Clive "Max" Maxfield, Intergraph Computer Systems

You can carry out binary division, one of the most difficult operations for a computer to perform, in simple mPs using low-level instructions.

Performing long division in any number system can be painful. For example, consider how you would divide 14 into 663 using the decimal system. Assuming that you don't have the calculations from Figure 1 in front of you, you would probably think, you can't divide 14 into 6 so you take the next option and divide 14 into 66. But how would you set about doing this division? Most people would probably hunt around in their minds and on their fingers, thinking something like: 3×14=42, but that's too small; 5×14=70, but that's too big; 4×14=56, and that's as close as you can get.

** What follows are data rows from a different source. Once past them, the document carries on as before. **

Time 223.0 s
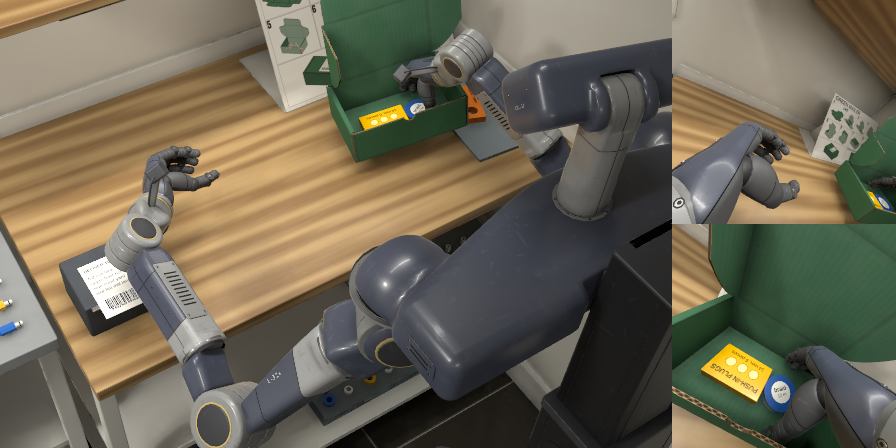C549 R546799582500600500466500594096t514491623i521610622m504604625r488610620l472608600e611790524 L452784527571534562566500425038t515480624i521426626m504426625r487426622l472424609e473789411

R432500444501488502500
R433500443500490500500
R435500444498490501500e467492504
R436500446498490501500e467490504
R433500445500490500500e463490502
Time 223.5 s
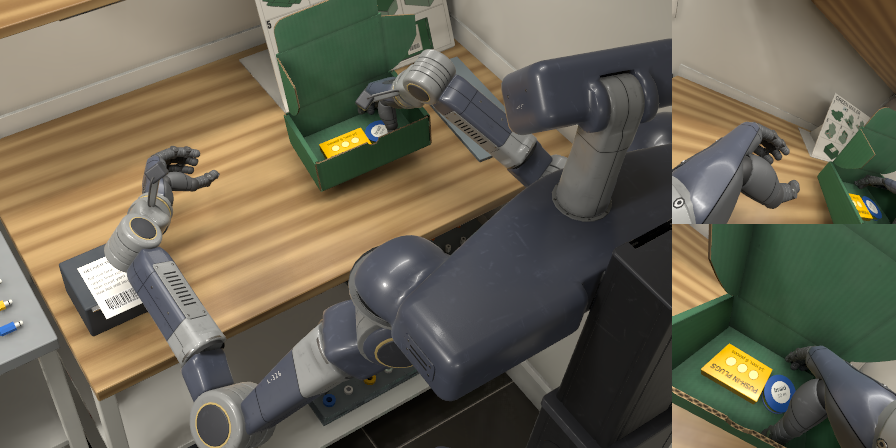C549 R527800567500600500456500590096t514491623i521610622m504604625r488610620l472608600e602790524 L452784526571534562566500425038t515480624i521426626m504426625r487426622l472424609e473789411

So now you know that the first digit of your result is 4 (from the 4×14). Next, you subtract 56 from 66, leaving 10; drop the 3 down to form 103; and go through the process again: 6×14=84, but that's too small; 8×14=112, but that's too big; 7×14=98, and that's as close as you can get. Thus, you now know that the second digit of your result is 7. Finally, you subtract 98 from 103, leaving 5, which is too small to divide by 14, so you know that your result is 47 with a remainder of 5. (Note that you're performing an integer division.)

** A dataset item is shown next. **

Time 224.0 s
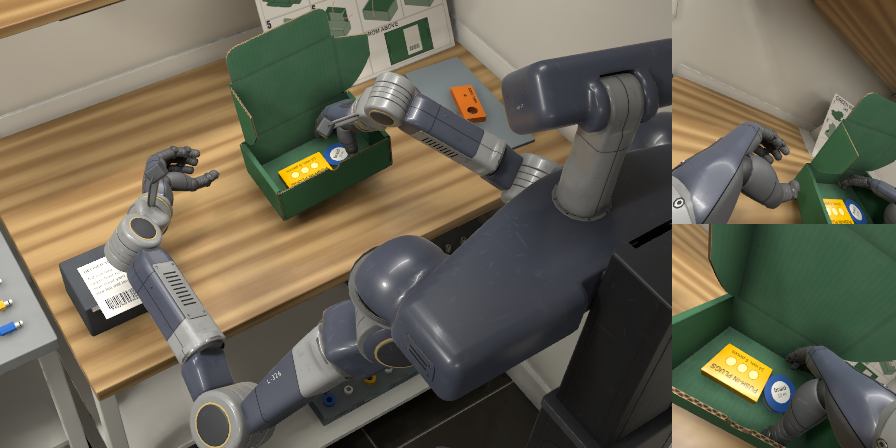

A CPU goes through a similar process; it has to perform a series of iterations by taking stabs in the dark, checking to see if it went too far, and backtracking if it did. To further confuse the issue, you end up doing everything somewhat backward, using the same sort of tricks that you employ to make binary multiplications easier for the CPU to handle (Reference 2).

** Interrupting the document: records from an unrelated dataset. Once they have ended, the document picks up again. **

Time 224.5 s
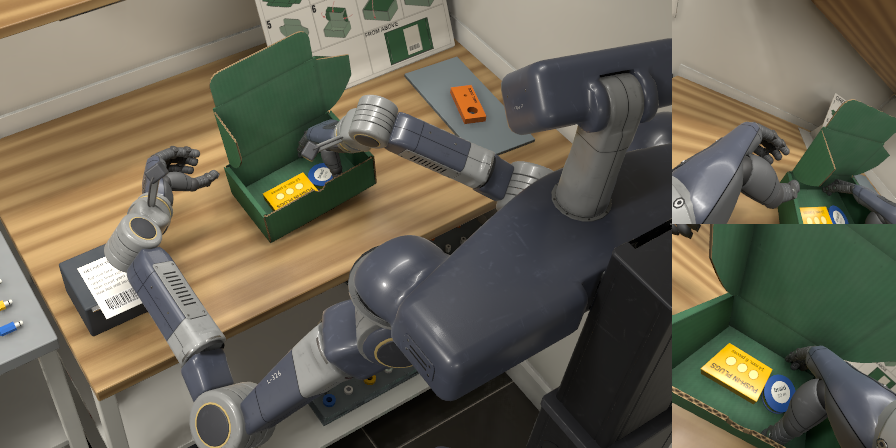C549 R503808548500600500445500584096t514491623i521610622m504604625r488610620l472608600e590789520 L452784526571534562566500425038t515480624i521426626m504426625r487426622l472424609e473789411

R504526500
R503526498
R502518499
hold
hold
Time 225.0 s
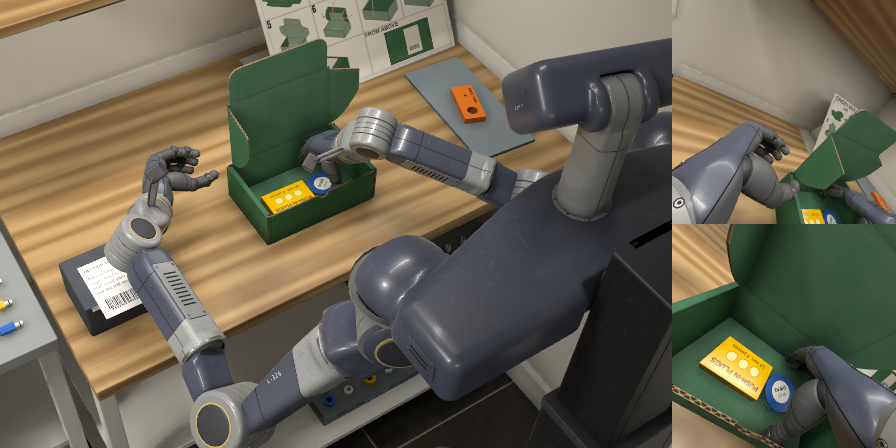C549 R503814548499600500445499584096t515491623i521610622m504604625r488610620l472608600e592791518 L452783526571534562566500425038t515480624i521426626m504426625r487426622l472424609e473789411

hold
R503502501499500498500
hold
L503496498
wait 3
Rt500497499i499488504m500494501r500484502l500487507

Assume that you wish to divide a 16-bit dividend by a 16-bit divisor (Figure 2). This process is difficult to follow, but everything will come out in the wash. First, you reserve a 2-byte field to store your divisor and a 4-byte field to store your result. Also, you initialize the two most significant bytes of the result to contain all zeros, and you load the two least significant bytes with your dividend (the number to be divided). Once you've initialized everything, you perform the following sequence of operations 16 times:

  1. Shift the 32-bit result 1 bit to the left. (Shift a logic 0 into the least significant bit.)
  2. Subtract the 2-byte divisor from the most significant 2 bytes of the result and store the answer back into these 2 bytes.
  3. A carry flag with a value of 0 following Step 2 indicates a positive result, which means that the divisor is smaller than the two most significant bytes of the result. In this case, force the least significant bit of the result to 1. A carry flag with a value of 1 indicates a negative result which means that the divisor is bigger than the two most significant bytes of the result. In this case, leave the least significant bit of the result as a 0 (from the shift), add the 2-byte divisor back to the most significant 2 bytes of the result, and store the answer back into these 2 bytes.

Whenever the carry flag contains a 1 entering Step 3, the divisor is too big to subtract from the portion of the dividend that you're currently examining. But you discover this information too late, because you've already performed the subtraction, and you now must add the divisor back in. This process is known as a restoring-division algorithm for just this reason; you have to keep on restoring the divisor every time you "go too far." There are nonrestoring-division algorithms, which are somewhat more efficient, but also a tad more complicated--so just ignore them and hope they'll go away.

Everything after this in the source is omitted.